State media admits shrinking livelihoods and security crackdowns as laborers face deepening hardship after January 2026 protests
Iran’s workers are enduring one of the harshest periods in their history. Poverty is expanding, inflation continues to erode purchasing power, and job security has largely disappeared. At the same time, any voice of protest is met with intimidation and repression. Even state-affiliated media outlets are now acknowledging the severity of the crisis.
On February 18, 2026, the state-run Iranian Labor News Agency (ILNA), wrote bluntly that “all officials acknowledge the shrinking of Iranian workers’ tables, and the statements of authorities resemble slogans more than solutions.”
The report described workers grappling with runaway inflation, soaring medicine prices, and widespread job insecurity.
“Bread Is Expensive. Rent Is Astronomical.”
ILNA admitted in unusually direct language:
“Bread is expensive. Rent is astronomical. Medical costs increase every day. Workers struggle even to buy two kilograms of meat per month. Many cannot afford new clothes for their children. Some are forced to borrow money to pay for the medicine for a simple cold. In some cases, they even sell their one-million-toman food vouchers for less than their value.”
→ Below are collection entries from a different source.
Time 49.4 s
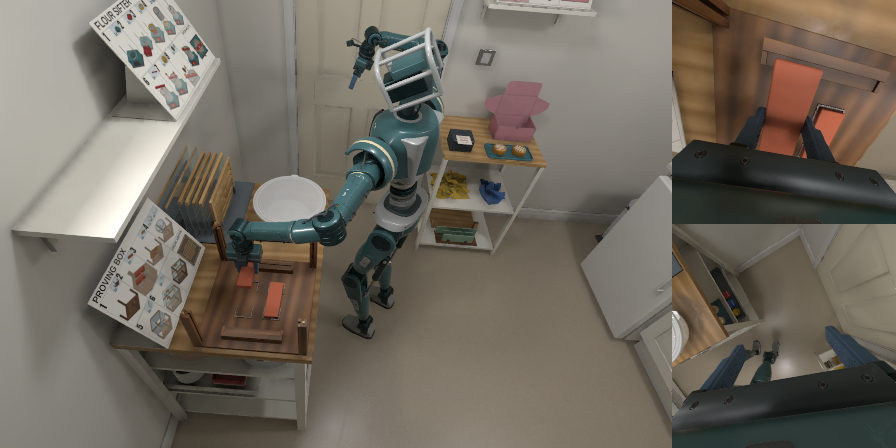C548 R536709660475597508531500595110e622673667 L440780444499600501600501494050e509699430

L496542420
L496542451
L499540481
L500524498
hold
These statements confirm what millions of Iranian families experience daily: wages that cannot keep pace with inflation, and a standard of living in free fall.
Most Iranian workers labor eight hours a day. Many take on double shifts, working up to sixteen hours in physically demanding conditions. Yet even after exhausting days, they remain uncertain about paying rent or securing basic food supplies. This grinding cycle has transformed life into a constant field of anxiety.
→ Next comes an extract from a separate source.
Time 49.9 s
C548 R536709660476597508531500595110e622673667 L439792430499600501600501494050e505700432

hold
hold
Repression as a Labor Policy
The economic crisis is compounded by systematic repression. ILNA acknowledged that workers who protest face severe consequences:
“If workers protest, they face security encounter. Dismissal from work is the first tool of pressure. Many names are placed on contractors’ blacklists. Some are summoned to court on charges such as ‘disrupting production’ or ‘disturbing factory order.’ Prison and fines await protesters.”
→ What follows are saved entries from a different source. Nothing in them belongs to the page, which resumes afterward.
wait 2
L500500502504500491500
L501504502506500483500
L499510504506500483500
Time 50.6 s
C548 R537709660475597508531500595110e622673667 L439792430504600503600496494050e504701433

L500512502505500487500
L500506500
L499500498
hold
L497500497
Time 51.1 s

In other words, labor activism in Iran is criminalized. The absence of safe, legal channels for protest leaves workers vulnerable to both economic exploitation and political retaliation.
Workers in the January 2026 Protests
During the January 2026 uprising, large numbers of workers joined demonstrations across the country. Their participation was driven primarily by economic hardship — what many described simply as “the grief of bread” — alongside the broader demand for political voice.
However, no official, disaggregated statistics have been released regarding how many workers were killed during the protests. The silence has created a climate of ambiguity and fear.
In Mahshahr, 23-year-old unemployed worker Hossein Salehavi lost his life while searching for work. In Shush, 26-year-old Amin Sepehri, a worker at Paksho Company, was killed during the protests. His family now faces uncertainty regarding compensation and pension rights. In Isfahan and Tehran, the names of workers and street vendors have also appeared among the victims.
ILNA further reported:
“Injured workers refused to speak. Fear of arrest and unemployment casts a shadow over labor cities. This heavy silence has pushed the narrative of workers’ deaths into a haze of uncertainty.”
Promises Without Accountability
Following the protests, regime president Masoud Pezeshkian claimed he was listening to the people and described himself as a “servant of the people.” Yet beyond a single meeting with guild representatives, little changed on the ground.
Meanwhile, the Islamic Revolutionary Guard Corps — the powerful military force operating under the authority of Supreme Leader Ali Khamenei — carried out a violent crackdown to preserve the regime’s hold on power. The gap between rhetoric and reality widened further.
A labor activist quoted by ILNA emphasized that workers seek nothing extraordinary:
“Workers want a calm life. They want a table that does not shrink every day. They demand the right to participate in determining their own destiny. Yet no safe path for protest has been defined.”
A Structural Crisis
The reality is stark. Iranian workers live below the poverty line while carrying a significant share of the country’s productive burden. They contribute to national output but are excluded from meaningful decision-making. Repression of protests and opacity surrounding casualties have deepened public distrust.
Four decades of promises and slogans have culminated in today’s convergence of poverty, insecurity, and fear. The governing structure has shown neither the will nor the capacity for substantive reform.
For many workers and broader segments of society, the conclusion is increasingly clear: the roots of the crisis lie in the system itself. Without fundamental political change, the cycle of economic hardship and repression is unlikely to end.